Di antara sikap hati-hati dan waspada tersebut diungkapkan Al-Qur'an dalam bentuk: (a) larangan menjadikan di antara kaum Yahudi-Nasrani (Ahli Kitab) sebagai pemimpin atau pelindung (Al-Maidah: 51, 57), (b) berbagai macam karakter kaum Ahli Kitab, ada yang berfikir jernih, sehingga mau menerima Islam dan beriman kepada Nabi Muhammad SAW (Al-Baqarah: 62, Ali Imran: 113, 199; Al-Maidah: 64) ada juga golongan Ahli Kitab yang selalu melakukan upaya permurtadan kepada umat Islam (Al-Baqarah: 109, Ali Imran: 69, 100), (c) Di antara Ahlul Kitab ada yang keras permusuhannya terhadap Islam (Yahudi) dan ada yang menunjukkan kelembutan kepada Islam (Nasrani), (Al-Maidah: 82).

Ikhtitam

Dari paparan di atas, begitu jelas batas-batas dan kaidah hubungan antara muslim dan non-muslim menurut ajaran Islam, yang bersumber dari Al-Qur'an dan Sunnah. Dalam persoalan keimanan dan syari’ah ‘ubudiyah Islam memberikan batas yang jelas antara Islam dan kekafiran, antara tauhid dan kemusyrikan, antara haq dan batil, yang keduanya tidak mungkin dicampur aduk. Prinsip menjaga kemurnian aqidah dan syari’ah menjadi prinsip dalam hidup bersama dengan umat lain. Tidak ada tawar-menawar dan bergaining untuk bertukar aqidah dan mencampuradukkan masalah peribadatan.

Namun, dibalik ketegasan itu Islam memberikan kebebasan kepada umat manusia untuk menentukan pilihannya, sekaligus memberikan penghormatan atas pilihannya itu. Akan tetapi di saat yang sama dijelaskan akibat dan konsekuensi atas pilihannya itu.

Sementara dalam relasi sosial kemanusiaan, Islam membangun prinsip keadilan, persamaan dan perdamaian kemanusiaan. Sikap tegas dan perang hanya diijinkan bagi mereka yang melanggar prinsip-prinsip keadilan, persamaan dan perdamaian di atas. Islam menyatakan perang dan sikap tegas kepada mereka yang memerangi Islam dan umat Islam karena keyakinannya, karena hal itu bertentangan prinsip keadilan, persamaan dan perdamaian kemanusiaan. Hal ini sejalan dengan larangan Islam kepada umatnya untuk mengganggu, memerangi apabila merusak tempat ibadah umat lain, yang mereka bersedia membangun keadilan, persamaan, dan perdamaian kemanusiaan.
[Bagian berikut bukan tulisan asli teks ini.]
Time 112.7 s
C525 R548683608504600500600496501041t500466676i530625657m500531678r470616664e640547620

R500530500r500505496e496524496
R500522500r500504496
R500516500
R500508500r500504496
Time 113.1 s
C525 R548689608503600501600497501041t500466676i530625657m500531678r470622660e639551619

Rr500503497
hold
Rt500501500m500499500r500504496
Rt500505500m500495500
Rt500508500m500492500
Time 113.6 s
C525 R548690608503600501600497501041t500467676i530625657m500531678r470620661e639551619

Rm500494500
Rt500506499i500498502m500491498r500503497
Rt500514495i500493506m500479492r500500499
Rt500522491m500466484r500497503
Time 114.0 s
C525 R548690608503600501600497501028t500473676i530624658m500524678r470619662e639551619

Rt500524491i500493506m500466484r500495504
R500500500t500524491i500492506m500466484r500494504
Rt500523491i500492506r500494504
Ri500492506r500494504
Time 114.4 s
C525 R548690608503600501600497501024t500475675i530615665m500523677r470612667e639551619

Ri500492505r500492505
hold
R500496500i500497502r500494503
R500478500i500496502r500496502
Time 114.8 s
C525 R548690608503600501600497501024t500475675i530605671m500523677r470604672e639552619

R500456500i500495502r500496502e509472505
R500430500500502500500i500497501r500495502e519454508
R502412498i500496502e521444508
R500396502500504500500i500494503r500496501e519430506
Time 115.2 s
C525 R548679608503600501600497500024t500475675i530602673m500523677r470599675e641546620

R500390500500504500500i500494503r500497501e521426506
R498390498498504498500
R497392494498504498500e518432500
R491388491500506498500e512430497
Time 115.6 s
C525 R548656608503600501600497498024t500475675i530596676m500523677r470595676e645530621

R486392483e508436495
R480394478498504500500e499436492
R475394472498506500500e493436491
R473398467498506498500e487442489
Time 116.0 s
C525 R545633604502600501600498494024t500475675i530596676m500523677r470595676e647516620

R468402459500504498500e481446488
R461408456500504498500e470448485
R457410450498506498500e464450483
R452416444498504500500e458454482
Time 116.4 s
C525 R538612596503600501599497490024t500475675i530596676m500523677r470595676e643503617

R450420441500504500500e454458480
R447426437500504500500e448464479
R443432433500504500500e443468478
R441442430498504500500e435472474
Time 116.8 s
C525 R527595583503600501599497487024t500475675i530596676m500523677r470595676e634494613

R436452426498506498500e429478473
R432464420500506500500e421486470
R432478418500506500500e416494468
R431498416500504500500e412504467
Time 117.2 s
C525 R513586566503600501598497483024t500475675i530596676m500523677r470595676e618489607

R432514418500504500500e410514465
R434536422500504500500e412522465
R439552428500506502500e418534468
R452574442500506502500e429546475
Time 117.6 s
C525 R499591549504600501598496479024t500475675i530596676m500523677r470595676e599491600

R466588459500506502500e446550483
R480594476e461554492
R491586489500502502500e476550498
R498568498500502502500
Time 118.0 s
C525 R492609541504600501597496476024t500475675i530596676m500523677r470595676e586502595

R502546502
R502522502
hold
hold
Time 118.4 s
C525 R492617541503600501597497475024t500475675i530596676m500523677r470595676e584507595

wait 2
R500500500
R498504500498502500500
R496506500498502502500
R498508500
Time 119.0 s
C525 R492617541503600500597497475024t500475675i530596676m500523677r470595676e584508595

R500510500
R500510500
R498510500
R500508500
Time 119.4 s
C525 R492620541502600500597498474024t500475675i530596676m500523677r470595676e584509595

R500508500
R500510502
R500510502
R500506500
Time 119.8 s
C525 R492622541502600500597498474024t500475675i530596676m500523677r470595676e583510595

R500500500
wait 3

Negeri Indonesia yang multikultural dan multireligius, namun tetap terjalin harmoni kehidupan sosial kemanusiaannya ini, harus dijaga dengan selalu menjaga kemurnian agama masing-masing, di samping selalu membangun sikap saling menghormati, menolong dan bahu membahu dalam kehidupan bersama. Jangan dikotori dengan upaya mengotori kemurnian agama, mengaburkan dan mencampuradukkan keyakinan dan ibadah satu kelompok keagamaan dengan kelompok yang lain. Juga jangan dikotori keagamaan yang tidak fair, seperti menggiring dan memaksa umat yang telah memiliki agama dan keyakinan kepada agamanya dengan cara menipu, yakni dengan kedok santunan sosial ekonomi, pendidikan, budaya dan hukum, karena hanya akan menimbulkan konflik baik internal maupun eksternal dari masing-masing komunitas keagamaan, yang akhirnya hanya akan merusakkan sendi-sendi kehidupan bangsa. Wallahu A’alam.